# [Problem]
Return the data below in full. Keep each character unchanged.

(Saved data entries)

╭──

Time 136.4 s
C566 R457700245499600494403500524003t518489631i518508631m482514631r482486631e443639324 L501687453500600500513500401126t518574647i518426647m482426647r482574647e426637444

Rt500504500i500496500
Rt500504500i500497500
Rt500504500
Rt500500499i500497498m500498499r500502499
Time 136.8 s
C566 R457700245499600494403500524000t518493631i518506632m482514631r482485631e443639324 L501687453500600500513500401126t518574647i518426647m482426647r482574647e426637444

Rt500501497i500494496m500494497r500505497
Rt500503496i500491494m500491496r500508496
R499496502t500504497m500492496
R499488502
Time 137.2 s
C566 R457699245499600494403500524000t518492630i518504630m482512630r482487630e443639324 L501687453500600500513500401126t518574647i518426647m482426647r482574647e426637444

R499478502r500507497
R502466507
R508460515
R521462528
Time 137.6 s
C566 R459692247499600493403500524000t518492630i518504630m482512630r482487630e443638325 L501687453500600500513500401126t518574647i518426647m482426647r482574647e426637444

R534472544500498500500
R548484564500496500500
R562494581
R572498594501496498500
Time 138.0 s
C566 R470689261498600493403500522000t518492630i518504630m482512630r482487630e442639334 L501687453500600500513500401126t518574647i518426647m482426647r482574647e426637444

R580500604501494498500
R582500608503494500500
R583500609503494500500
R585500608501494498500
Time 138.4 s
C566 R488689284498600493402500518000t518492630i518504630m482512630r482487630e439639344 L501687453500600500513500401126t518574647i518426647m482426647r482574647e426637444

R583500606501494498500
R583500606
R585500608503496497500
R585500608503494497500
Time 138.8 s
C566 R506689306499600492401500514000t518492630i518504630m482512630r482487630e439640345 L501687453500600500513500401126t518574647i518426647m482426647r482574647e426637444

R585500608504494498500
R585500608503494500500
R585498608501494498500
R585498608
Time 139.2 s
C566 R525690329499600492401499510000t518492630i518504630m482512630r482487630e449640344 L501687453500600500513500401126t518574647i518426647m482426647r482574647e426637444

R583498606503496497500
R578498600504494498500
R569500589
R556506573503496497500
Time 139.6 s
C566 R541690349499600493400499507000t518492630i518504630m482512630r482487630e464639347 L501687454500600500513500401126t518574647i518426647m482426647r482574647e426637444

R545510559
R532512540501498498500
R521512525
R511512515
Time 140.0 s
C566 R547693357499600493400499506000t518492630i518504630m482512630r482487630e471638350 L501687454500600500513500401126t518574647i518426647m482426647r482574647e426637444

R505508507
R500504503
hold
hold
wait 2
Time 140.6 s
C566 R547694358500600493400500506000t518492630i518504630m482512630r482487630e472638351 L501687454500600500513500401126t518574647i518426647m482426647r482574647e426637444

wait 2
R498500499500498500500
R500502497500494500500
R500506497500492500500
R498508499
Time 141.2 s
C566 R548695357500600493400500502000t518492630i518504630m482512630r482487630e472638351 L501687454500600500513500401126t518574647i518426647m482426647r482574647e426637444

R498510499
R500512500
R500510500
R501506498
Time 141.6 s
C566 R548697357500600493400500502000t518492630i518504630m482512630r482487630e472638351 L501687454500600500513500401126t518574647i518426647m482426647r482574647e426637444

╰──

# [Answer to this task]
Time 136.4 s
C566 R457700245499600494403500524003t518489631i518508631m482514631r482486631e443639324 L501687453500600500513500401126t518574647i518426647m482426647r482574647e426637444

Rt500504500i500496500
Rt500504500i500497500
Rt500504500
Rt500500499i500497498m500498499r500502499
Time 136.8 s
C566 R457700245499600494403500524000t518493631i518506632m482514631r482485631e443639324 L501687453500600500513500401126t518574647i518426647m482426647r482574647e426637444

Rt500501497i500494496m500494497r500505497
Rt500503496i500491494m500491496r500508496
R499496502t500504497m500492496
R499488502
Time 137.2 s
C566 R457699245499600494403500524000t518492630i518504630m482512630r482487630e443639324 L501687453500600500513500401126t518574647i518426647m482426647r482574647e426637444

R499478502r500507497
R502466507
R508460515
R521462528
Time 137.6 s
C566 R459692247499600493403500524000t518492630i518504630m482512630r482487630e443638325 L501687453500600500513500401126t518574647i518426647m482426647r482574647e426637444

R534472544500498500500
R548484564500496500500
R562494581
R572498594501496498500
Time 138.0 s
C566 R470689261498600493403500522000t518492630i518504630m482512630r482487630e442639334 L501687453500600500513500401126t518574647i518426647m482426647r482574647e426637444

R580500604501494498500
R582500608503494500500
R583500609503494500500
R585500608501494498500
Time 138.4 s
C566 R488689284498600493402500518000t518492630i518504630m482512630r482487630e439639344 L501687453500600500513500401126t518574647i518426647m482426647r482574647e426637444

R583500606501494498500
R583500606
R585500608503496497500
R585500608503494497500
Time 138.8 s
C566 R506689306499600492401500514000t518492630i518504630m482512630r482487630e439640345 L501687453500600500513500401126t518574647i518426647m482426647r482574647e426637444

R585500608504494498500
R585500608503494500500
R585498608501494498500
R585498608
Time 139.2 s
C566 R525690329499600492401499510000t518492630i518504630m482512630r482487630e449640344 L501687453500600500513500401126t518574647i518426647m482426647r482574647e426637444

R583498606503496497500
R578498600504494498500
R569500589
R556506573503496497500
Time 139.6 s
C566 R541690349499600493400499507000t518492630i518504630m482512630r482487630e464639347 L501687454500600500513500401126t518574647i518426647m482426647r482574647e426637444

R545510559
R532512540501498498500
R521512525
R511512515
Time 140.0 s
C566 R547693357499600493400499506000t518492630i518504630m482512630r482487630e471638350 L501687454500600500513500401126t518574647i518426647m482426647r482574647e426637444

R505508507
R500504503
hold
hold
wait 2
Time 140.6 s
C566 R547694358500600493400500506000t518492630i518504630m482512630r482487630e472638351 L501687454500600500513500401126t518574647i518426647m482426647r482574647e426637444

wait 2
R498500499500498500500
R500502497500494500500
R500506497500492500500
R498508499
Time 141.2 s
C566 R548695357500600493400500502000t518492630i518504630m482512630r482487630e472638351 L501687454500600500513500401126t518574647i518426647m482426647r482574647e426637444

R498510499
R500512500
R500510500
R501506498
Time 141.6 s
C566 R548697357500600493400500502000t518492630i518504630m482512630r482487630e472638351 L501687454500600500513500401126t518574647i518426647m482426647r482574647e426637444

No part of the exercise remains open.